The news of the writer’s imminent death was reported on January 10. On the fourteenth a first journalist went to meet him. He entered the apartment: it was so dark that it took a moment before he was able to distinguish a corpulent figure in a wheelchair in the middle of the living room. The old man’s lugubrious voice uttered no more than an inexpressive “Good morning, Monsieur,” to put him at ease—which in fact only served to make the poor fellow more tense than ever.

“I am extremely pleased to meet you, Monsieur Tach. This is a great honor.”

The tape recorder was switched on, eagerly awaiting the words of the silent old man.

“I beg your pardon, Monsieur Tach, would you mind if I switch on a light? I cannot see your face.”

“It is ten o’clock in the morning, Monsieur; I do not switch on the lights at such a time. And besides, you will see me soon enough, once your eyes have adjusted to the darkness. So make the most of the respite you have been granted, and in the meantime you’ll have to make do with my voice; it’s the most beautiful thing about me.”
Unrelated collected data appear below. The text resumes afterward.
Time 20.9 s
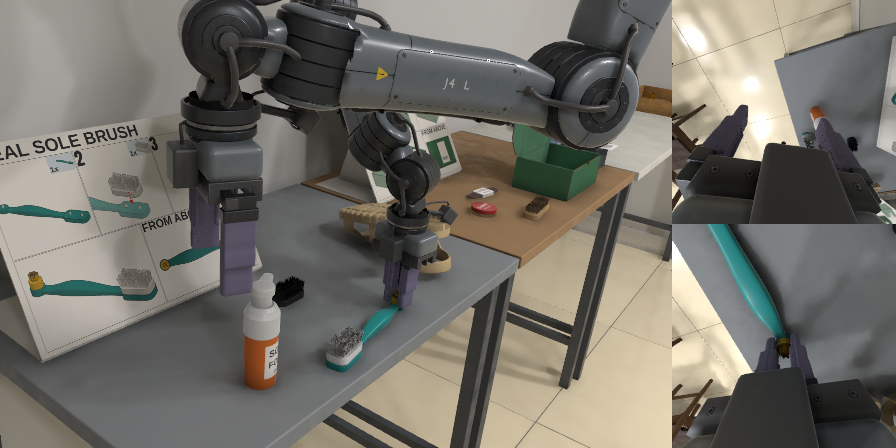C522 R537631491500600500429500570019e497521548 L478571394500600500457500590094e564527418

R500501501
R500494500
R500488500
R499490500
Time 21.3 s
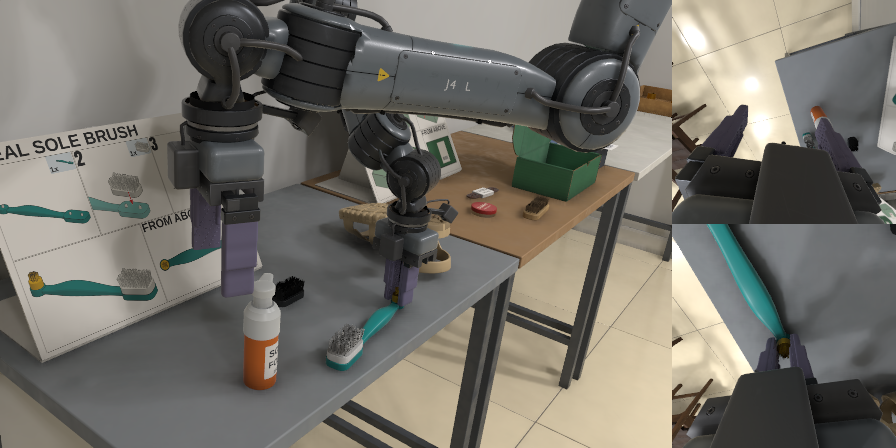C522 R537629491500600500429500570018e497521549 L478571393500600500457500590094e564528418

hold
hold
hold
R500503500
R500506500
“You do indeed have a very beautiful voice.”

“Yes.”

The silence weighed heavily upon the intruder, and he wrote in his notebook: “T.’s silence is caustic. Avoid as much as possible.”

“Monsieur Tach, people the world over admire your determination to avoid being admitted to the hospital, despite all the doctors’ orders. So the first question I must ask you is, how do you feel?”

“I feel just as I have felt for twenty years.”

“In other words?”

“I do not feel much.”

“Not much of what?”

“Not much.”

“I understand.”

“Then I admire you.”

There was no irony in the sick man’s implacably neutral voice. The journalist gave an awkward little laugh before continuing: “Monsieur Tach, with a man like yourself, I won’t waste time with the circumlocutions common to my profession. So, if you’ll allow me, I’ll ask you outright: what might be the thoughts and moods of a great writer who knows he is going to die?”

Silence. A sigh.

“I don’t know, my good man.”

“You don’t know?”

“If I knew what I was thinking, I suppose I would never have become a writer.”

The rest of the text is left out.